Under an ambient atmosphere, a scintillation vial (4 ml) equipped with a Teflon-coated mini magnetic stir bar was charged with the coupling partner (4-fluorophenyl)boronic acid (2.8 mg, 20 µmol, 20 equiv.) and the catalyst Pd(OAc)2 (1.1 mg, 5.0 µmol, 5.0 equiv.), followed by the addition of NaPi buffer (pH 8.0, 200 mM, 500 µl, final concentration 100 mM) and a stock solution of selenonium salt 15 (25 mM, 40 µl, 1.0 µmol, 0.71 mg, 1.0 equiv., final concentration 1.0 mM) in DMSO/UHQ-H2O (1/1, v/v), UHQ-H2O (380 µl). The mixture was stirred at 37 °C for 5 min followed by the addition of the cosolvent DMSO (80 µl, final volume percentage 10%). Then the mixture was stirred at 37 °C for 2 h, after which it was diluted with methanol (0.80 ml) and filtered using a 0.22-µm filter. The filtrate was concentrated under reduced pressure and dried in vacuo. The residue was dissolved in CD3OD, and 10 µl of a 4-fluorobenzotrifluoride solution (0.10 M, 1.0 µmol, 0.16 mg, 1.0 equiv.) in CD3OD was added as internal standard. The mixture was analysed by 19F NMR to determine the yield of the product (75%; for details of yield determination, see Supplementary Information, page 78).

For selenium bioconjugate 8

(For preparation of the catalyst stock solution, see Supplementary Information, pages 130 and 131.) Under a nitrogen atmosphere (in a glovebox) and at 20–25 °C, 4.0 µl of a p-F-phenylboronic acid stock solution (0.20 M, 0.80 µmol, 0.11 mg, 4.7 × 102 equiv., final concentration 19 mM) in DMA and 8.0 µl of the dilution buffer (NaPi buffer, pH 8.0, 0.25 M, containing DMA 25% (v/v)) were added to an Eppendorf tube (1.5 ml). Then, 2.0 µl of a NaOH stock solution (1.5 M, 3.0 µmol, 0.12 mg, final concentration 0.11 M) in UHQ-H2O was added for the neutralization of the bivalirudin–selenonium conjugate 8 stock solution added in the next step. The mixture was vortexed for 5 s, followed by the addition of 20 µl of a bivalirudin–selenonium conjugate 8 stock solution (84 µM, 1.7 nmol, 4.3 µg, 1.0 equiv., final concentration 40 µM) in NaPi buffer (pH 3.0, 0.20 M).
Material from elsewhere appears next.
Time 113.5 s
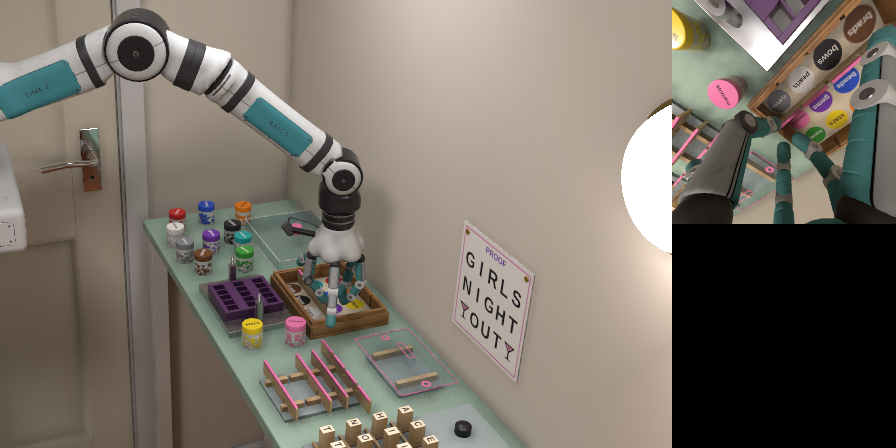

Next, 8.0 µl of the stock solution of palladium catalyst (Pd(OAc)2, 13 mM, 0.10 µmol, 22 µg, 59 equiv., final concentration 2.4 mM; TPPTS, 25 mM, 0.20 µmol, 0.11 mg, 1.2 × 102 equiv., final concentration 4.8 mM) in the dilution buffer was added to finish the preparation of the reaction (the final concentration of NaPi buffer was 0.19 M, the final volume percentage of DMA was 19%, and the final solution pH was 8–9, as indicated by general pH test paper). The mixture was vortexed for 5 s again, transferred into a Thermocycler preheated at 37 °C, and incubated at 37 °C for 40 min at 600 rpm. Then, 40 µl of a sodium diethyldithiocarbamate trihydrate (DTC) stock solution (10 mM, 0.40 µmol, 90 µg, 4.0 equiv. to Pd(OAc)2) in UHQ-H2O was added and the mixture was vortexed for 5 s, transferred into a Thermocycler preheated at 25 °C, and incubated at 25 °C for 10 min at 600 rpm. After that, the mixture was centrifuged at 4 °C for 10 min at 21,694g. The pellets were discarded and the supernatant was stored at −20 °C, and was subjected to LC–MS analysis. The yield was determined by UV absorption (λmax = 214 nm) (78%, average of three experiments).

Crystallization of selenoxides

1H+HSO4·(MeOH)2 (CCDC 2291793): the crystal structure of 1H+HSO4·(MeOH)2 was obtained as follows. First, 1 (3 mg) was dissolved in a solution of H2SO4 (0.2 M) in methanol (0.1 ml) to afford a bright-yellow solution at 25 °C. Then, the solution was slowly added to an NMR tube filled with toluene (0.5 mL), and left standing in the dark at 4 °C for 24 h.

5H+MsO (CCDC 2304770): the crystal structure of 5H+MsO was obtained as follows. First, 5 (2 mg) was dissolved in a solution of methanesulfonic acid (0.5 M) in methanol (30 µl) at 25 °C in a GC vial (2 ml) to afford a pale yellow solution. Then, the solution was diluted with toluene (60 µl), followed by the slow addition of hexanes (0.4 ml) above the solution. (Note that it is important not to shake the vial during/after hexane addition.) The mixture was left standing in the dark at 25 °C for 24 h.